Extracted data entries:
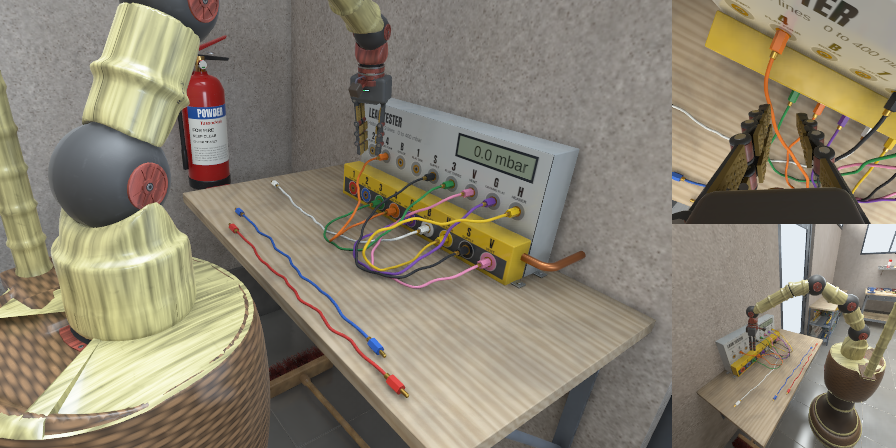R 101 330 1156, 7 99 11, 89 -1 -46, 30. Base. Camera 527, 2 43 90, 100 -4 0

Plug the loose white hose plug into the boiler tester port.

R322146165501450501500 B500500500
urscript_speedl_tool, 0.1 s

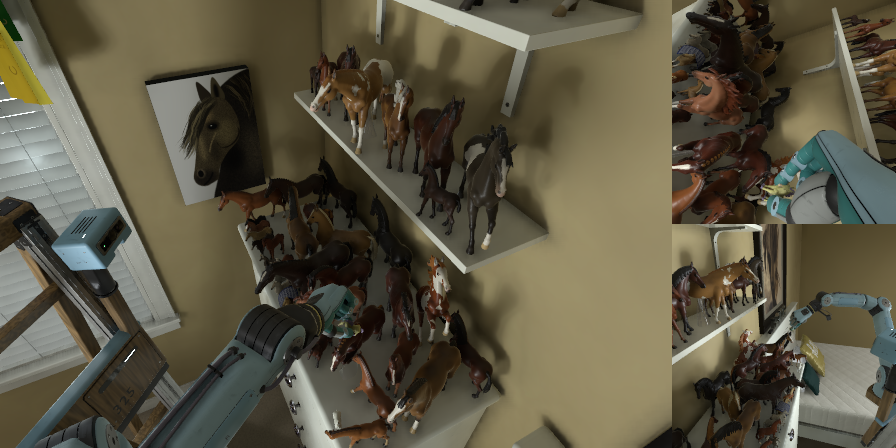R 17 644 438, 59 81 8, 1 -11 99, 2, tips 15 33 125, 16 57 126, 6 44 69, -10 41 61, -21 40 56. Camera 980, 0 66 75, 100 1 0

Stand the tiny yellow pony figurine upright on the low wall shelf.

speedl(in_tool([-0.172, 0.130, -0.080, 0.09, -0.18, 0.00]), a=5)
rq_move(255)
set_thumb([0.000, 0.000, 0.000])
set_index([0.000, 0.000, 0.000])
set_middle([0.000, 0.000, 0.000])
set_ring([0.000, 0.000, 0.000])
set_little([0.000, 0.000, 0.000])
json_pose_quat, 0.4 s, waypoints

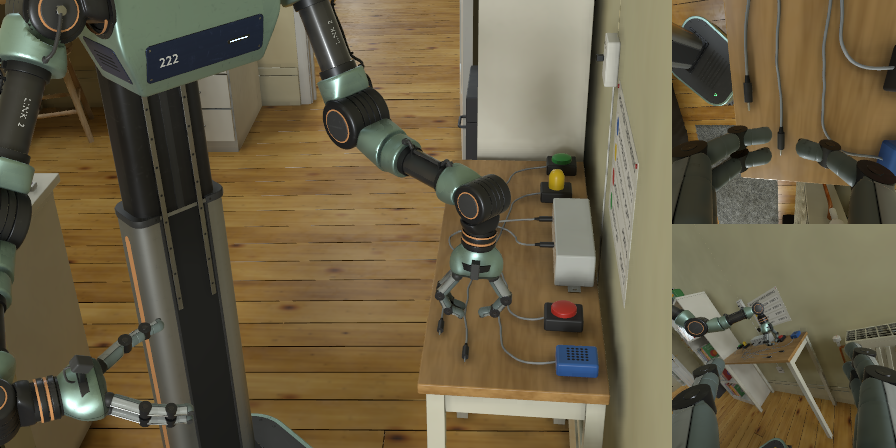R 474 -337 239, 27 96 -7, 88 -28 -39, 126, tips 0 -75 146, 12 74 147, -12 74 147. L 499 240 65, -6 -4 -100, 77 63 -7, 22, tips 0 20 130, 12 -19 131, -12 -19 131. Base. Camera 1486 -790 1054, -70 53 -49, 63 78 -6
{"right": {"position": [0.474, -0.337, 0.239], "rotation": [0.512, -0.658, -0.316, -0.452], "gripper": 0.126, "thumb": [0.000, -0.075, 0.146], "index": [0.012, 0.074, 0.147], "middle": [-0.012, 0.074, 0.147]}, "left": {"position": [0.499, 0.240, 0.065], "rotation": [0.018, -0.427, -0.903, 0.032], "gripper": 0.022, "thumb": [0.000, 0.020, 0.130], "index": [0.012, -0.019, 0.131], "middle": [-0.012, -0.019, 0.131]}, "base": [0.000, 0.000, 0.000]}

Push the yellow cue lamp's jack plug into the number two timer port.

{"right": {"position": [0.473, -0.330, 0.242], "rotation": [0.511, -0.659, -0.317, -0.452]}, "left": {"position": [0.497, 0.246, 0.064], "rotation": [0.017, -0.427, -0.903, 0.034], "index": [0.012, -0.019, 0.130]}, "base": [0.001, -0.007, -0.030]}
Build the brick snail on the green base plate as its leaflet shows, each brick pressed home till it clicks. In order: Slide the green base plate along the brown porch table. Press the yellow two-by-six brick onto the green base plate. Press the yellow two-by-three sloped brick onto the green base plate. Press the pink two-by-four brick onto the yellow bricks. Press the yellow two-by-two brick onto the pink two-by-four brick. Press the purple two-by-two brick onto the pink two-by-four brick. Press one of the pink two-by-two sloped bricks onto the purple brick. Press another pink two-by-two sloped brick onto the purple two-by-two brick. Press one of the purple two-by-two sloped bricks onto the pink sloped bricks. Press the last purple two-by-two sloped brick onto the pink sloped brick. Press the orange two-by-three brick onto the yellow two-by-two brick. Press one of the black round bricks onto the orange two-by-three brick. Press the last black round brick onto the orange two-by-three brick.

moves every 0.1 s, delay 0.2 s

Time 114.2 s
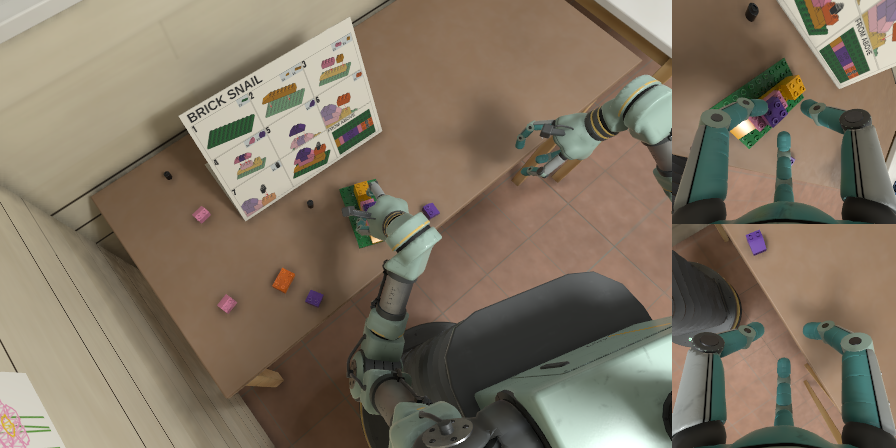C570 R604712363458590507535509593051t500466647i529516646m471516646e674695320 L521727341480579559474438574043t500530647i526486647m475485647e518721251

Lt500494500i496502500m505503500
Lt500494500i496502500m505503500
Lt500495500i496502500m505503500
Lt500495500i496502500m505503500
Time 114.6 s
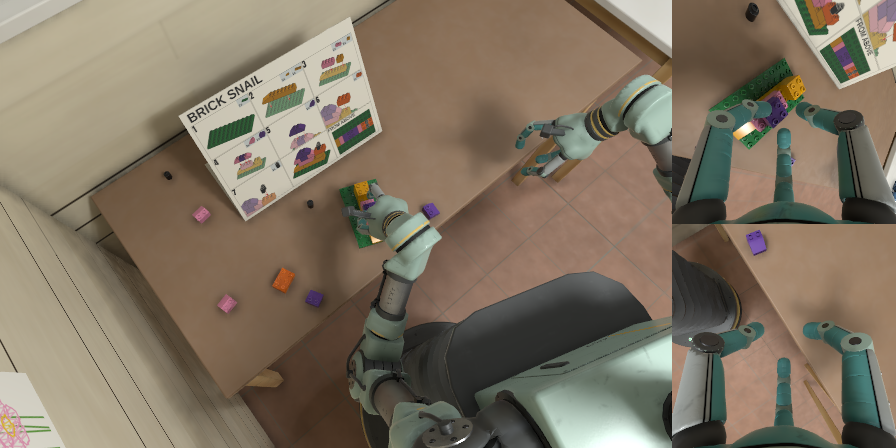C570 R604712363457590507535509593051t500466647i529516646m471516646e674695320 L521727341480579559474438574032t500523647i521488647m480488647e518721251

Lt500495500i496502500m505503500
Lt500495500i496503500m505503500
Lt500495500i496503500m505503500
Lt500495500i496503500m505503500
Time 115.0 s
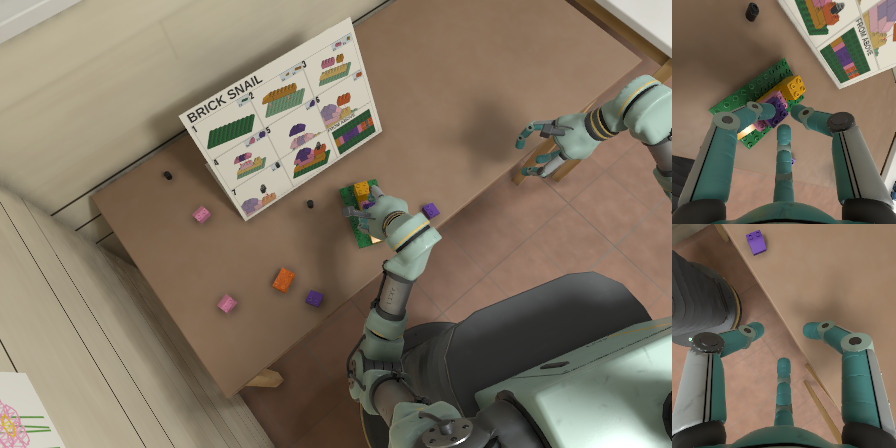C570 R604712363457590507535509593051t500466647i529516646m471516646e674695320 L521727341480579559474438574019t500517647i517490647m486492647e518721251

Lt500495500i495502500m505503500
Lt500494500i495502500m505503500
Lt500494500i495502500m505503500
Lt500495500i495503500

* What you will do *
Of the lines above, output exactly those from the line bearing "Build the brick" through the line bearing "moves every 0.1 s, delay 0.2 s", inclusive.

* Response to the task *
Build the brick snail on the green base plate as its leaflet shows, each brick pressed home till it clicks. In order: Slide the green base plate along the brown porch table. Press the yellow two-by-six brick onto the green base plate. Press the yellow two-by-three sloped brick onto the green base plate. Press the pink two-by-four brick onto the yellow bricks. Press the yellow two-by-two brick onto the pink two-by-four brick. Press the purple two-by-two brick onto the pink two-by-four brick. Press one of the pink two-by-two sloped bricks onto the purple brick. Press another pink two-by-two sloped brick onto the purple two-by-two brick. Press one of the purple two-by-two sloped bricks onto the pink sloped bricks. Press the last purple two-by-two sloped brick onto the pink sloped brick. Press the orange two-by-three brick onto the yellow two-by-two brick. Press one of the black round bricks onto the orange two-by-three brick. Press the last black round brick onto the orange two-by-three brick.

moves every 0.1 s, delay 0.2 s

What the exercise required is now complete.